Our daily_user_activity model was the perfect candidate.
Instead of materializing it as a table, we changed the config to materialized='incremental' and incremental_strategy='merge'.
This tells dbt to use BigQuery’s highly efficient MERGE command, which can surgically UPDATE or INSERT rows instead of doing a costly full rewrite. We also explicitly configured the target table to be partitioned by the activity_date and clustered by user_id.
But the real “aha!” moment came from using the is_incremental() macro.

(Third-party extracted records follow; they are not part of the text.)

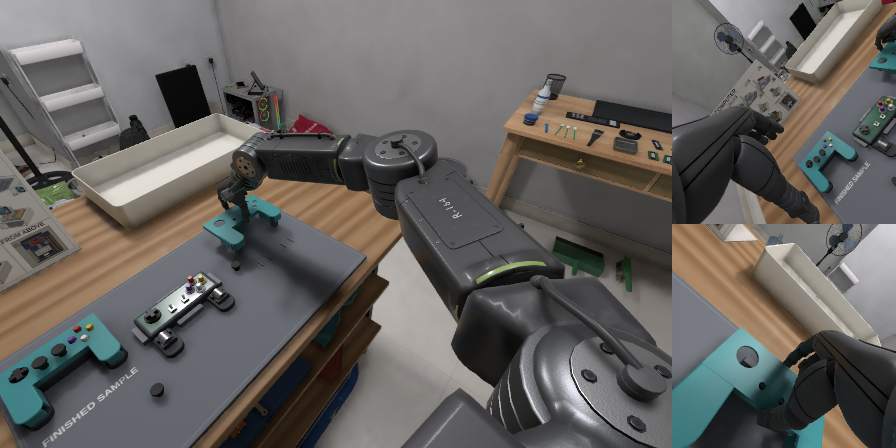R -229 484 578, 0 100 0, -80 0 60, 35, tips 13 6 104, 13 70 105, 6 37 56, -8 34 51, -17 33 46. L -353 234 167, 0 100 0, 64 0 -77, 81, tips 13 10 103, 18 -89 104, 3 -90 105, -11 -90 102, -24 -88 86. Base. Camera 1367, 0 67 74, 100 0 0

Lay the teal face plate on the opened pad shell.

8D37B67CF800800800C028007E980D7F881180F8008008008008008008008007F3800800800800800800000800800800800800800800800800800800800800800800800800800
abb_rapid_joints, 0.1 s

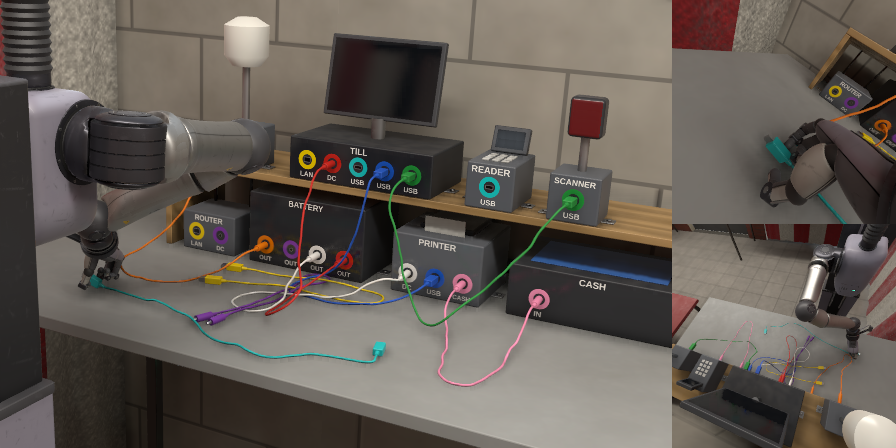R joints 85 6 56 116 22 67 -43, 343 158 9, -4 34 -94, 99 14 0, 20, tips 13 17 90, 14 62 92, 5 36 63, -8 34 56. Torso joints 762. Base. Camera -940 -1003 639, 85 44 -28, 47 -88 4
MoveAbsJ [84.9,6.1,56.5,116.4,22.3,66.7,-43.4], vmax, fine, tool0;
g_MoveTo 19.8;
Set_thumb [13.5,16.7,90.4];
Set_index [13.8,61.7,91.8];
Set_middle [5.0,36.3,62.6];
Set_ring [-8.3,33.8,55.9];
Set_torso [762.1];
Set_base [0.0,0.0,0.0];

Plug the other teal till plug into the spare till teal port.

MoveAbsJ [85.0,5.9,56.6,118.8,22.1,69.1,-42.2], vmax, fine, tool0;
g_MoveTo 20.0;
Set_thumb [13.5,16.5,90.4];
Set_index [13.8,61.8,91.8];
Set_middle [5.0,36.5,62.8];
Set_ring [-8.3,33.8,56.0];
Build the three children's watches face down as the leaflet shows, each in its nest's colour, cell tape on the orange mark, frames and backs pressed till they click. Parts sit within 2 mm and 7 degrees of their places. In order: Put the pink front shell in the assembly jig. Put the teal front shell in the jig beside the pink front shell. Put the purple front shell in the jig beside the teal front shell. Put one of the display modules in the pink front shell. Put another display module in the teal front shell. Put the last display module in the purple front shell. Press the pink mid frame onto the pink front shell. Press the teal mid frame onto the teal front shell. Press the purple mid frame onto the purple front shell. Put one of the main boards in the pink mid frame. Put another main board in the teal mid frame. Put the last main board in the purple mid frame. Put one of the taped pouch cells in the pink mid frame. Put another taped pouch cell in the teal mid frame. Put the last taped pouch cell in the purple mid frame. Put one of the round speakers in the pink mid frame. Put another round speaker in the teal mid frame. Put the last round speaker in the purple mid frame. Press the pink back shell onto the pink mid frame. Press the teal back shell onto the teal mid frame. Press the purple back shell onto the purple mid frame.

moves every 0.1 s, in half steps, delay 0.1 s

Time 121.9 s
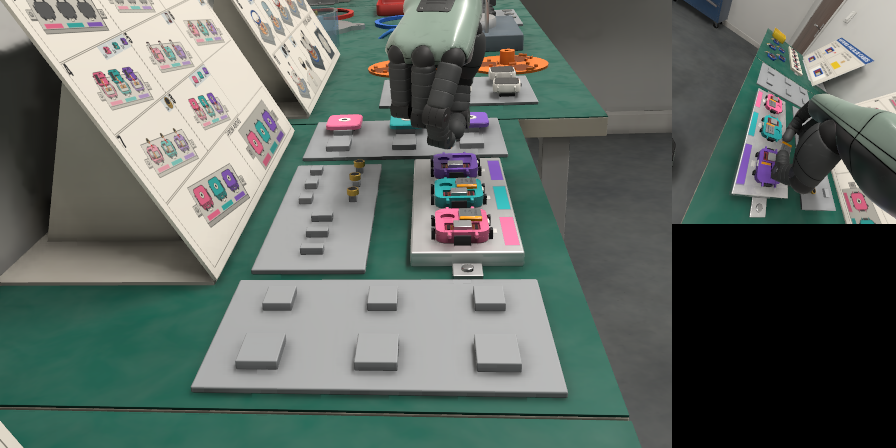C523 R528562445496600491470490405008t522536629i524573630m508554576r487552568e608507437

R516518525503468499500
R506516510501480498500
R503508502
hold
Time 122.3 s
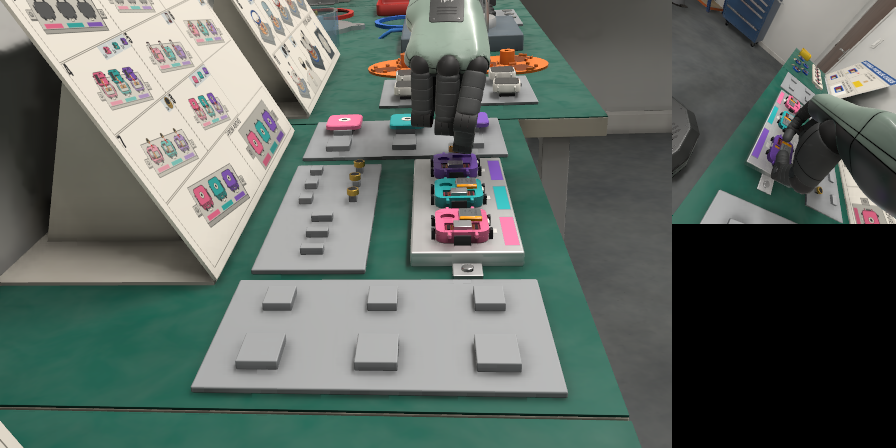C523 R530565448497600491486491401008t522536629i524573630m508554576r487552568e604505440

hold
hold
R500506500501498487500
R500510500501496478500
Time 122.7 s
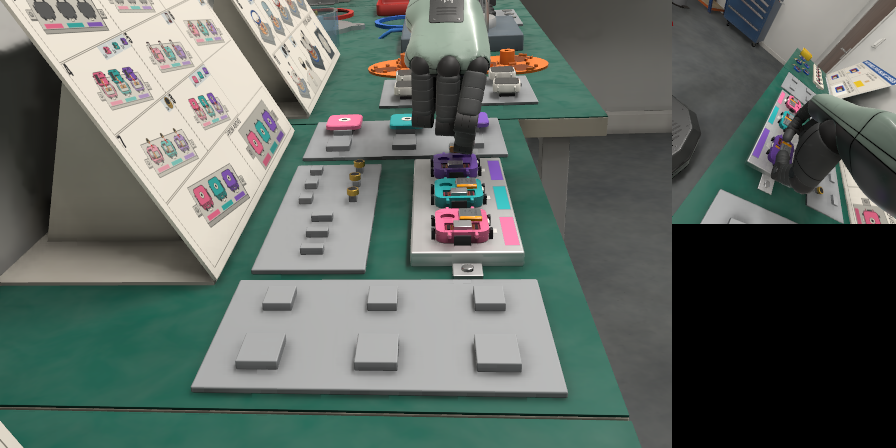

Inside the model’s SQL, we wrapped our main transformation in a block that started with {% if is_incremental() %} . Inside that block, we added a WHERE clause that was deceptively simple: WHERE activity_date > (SELECT MAX(activity_date) FROM {{ this }}). On the first run, this clause is ignored, and the model builds its full history.
But on every subsequent run, that clause tells BigQuery, “Hey, don’t you dare scan all 50 terabytes. Just look at the source data that’s newer than what you already have”
Our daily data scan dropped from 50 terabytes to a few hundred gigabytes. Our costs plummeted by over 98%, and our pipelines ran faster.
It was a hard-won, but invaluable, lesson.
The Code That Saved My Budget:
{{
config(
materialized='incremental',
unique_key='unique_daily_user_id', -- Important for MERGE
incremental_strategy='merge', -- Use BigQuery's efficient MERGE statement
partition_by={
"field": "activity_date",
"data_type": "date",
"granularity": "day"
},
cluster_by = ["user_id"] -- Cluster for faster lookups on user
)
}}
SELECT
FARM_FINGERPRINT(CONCAT(CAST(activity_date AS STRING), CAST(user_id AS STRING))) as unique_daily_user_id,
activity_date,
user_id,
COUNT(DISTINCT session_id) as session_count,
COUNT(*) as event_count
FROM {{ ref('stg_events') }}
{% if is_incremental() %}
-- This is the crucial part: only scan the partitions you need
WHERE activity_date > (SELECT MAX(activity_date) FROM {{ this }})
{% endif %}
GROUP BY 1, 2, 3